Monday, June 6, 2011


This is a topic near and dear to my heart. As an overweight woman who has been big her entire life - as someone who is making an active and conscious attempt to lose weight, despite the difficulties - I've heard the nasty comments and bad words. I've often worried that my children will someday come into contact with cruelty from other children, especially since (for the time being) we plan to utilize the public school system. And of course, it's a possibility. Children can say some pretty mean things, and sometimes they don't think about the immediate repercussions (like a classmate's reaction, or a friend's feelings) before speaking.
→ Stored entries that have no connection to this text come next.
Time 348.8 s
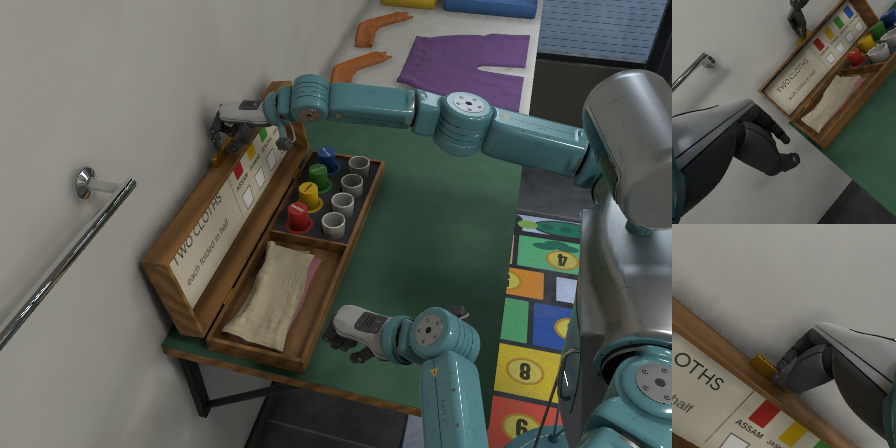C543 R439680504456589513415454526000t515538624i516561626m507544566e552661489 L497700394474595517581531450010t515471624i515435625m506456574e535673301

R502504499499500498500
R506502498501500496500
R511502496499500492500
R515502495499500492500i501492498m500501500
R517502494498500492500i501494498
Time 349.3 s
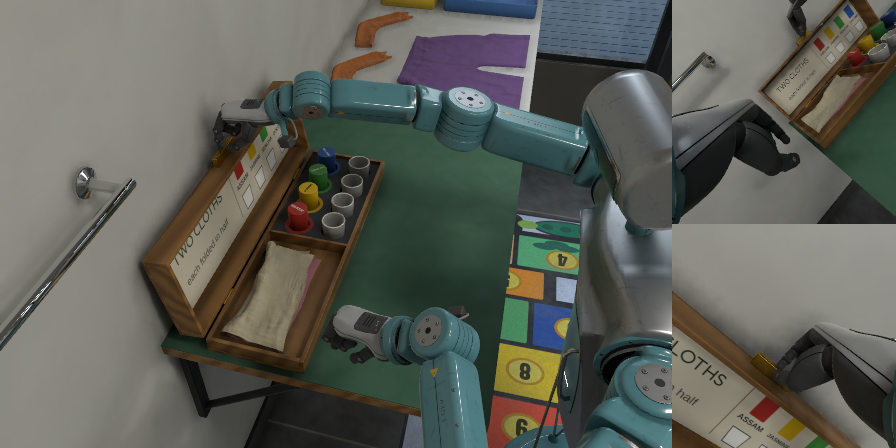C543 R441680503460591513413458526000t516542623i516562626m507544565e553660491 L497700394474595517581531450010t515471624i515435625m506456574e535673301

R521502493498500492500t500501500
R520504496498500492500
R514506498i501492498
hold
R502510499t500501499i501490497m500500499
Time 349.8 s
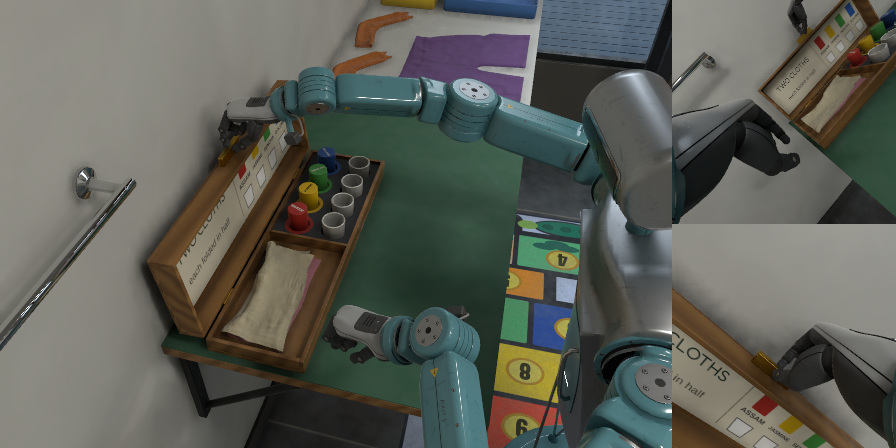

Sometimes it's an innocent slip or a thoughtless gaffe; more often than not, anymore, it's conscious meanness meant to demean the feelings, thoughts, abilities, looks, or beliefs of another person.

It's easy enough to pass along Biblical proverbs to children whose families adhere to those religions, easy enough to quote religious texts of any kind - but what does a pagan parent say to their kids without trying to give a separate lesson on religion to a young child who may be experiencing bullying (or worse, may be the bully). What am I to do when I can't quote Christ or a disciple easily because my children haven't grown up in that lifestyle, and aren't familiar with the people and characters and stories I know from my experiences?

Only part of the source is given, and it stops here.